The doctest passes the resulting iterator to the set function. This is likely to be what you want, since, as Mr. Martelli points out, there's no intrinsic order to the values of a dictionary, and therefore no reason to keep track of the order in which they were found.

You may want to keep track of the number of occurrences of each value; this information will be lost if you pass the iterator to set.
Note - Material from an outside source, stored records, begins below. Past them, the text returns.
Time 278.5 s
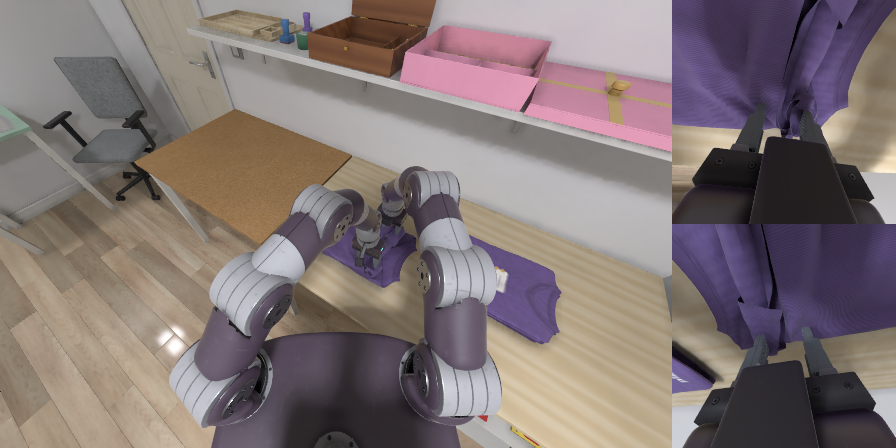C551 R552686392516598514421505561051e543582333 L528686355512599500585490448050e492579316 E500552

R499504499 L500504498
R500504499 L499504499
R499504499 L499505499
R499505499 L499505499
If you want to track that, just pass the result of flatten(hat) to some other function instead of set. Under Python 2.7, that other function could be collections.Counter. For compatibility with less-evolved pythons, you can write your own function or (with some loss of efficiency) combine sorted with itertools.groupby.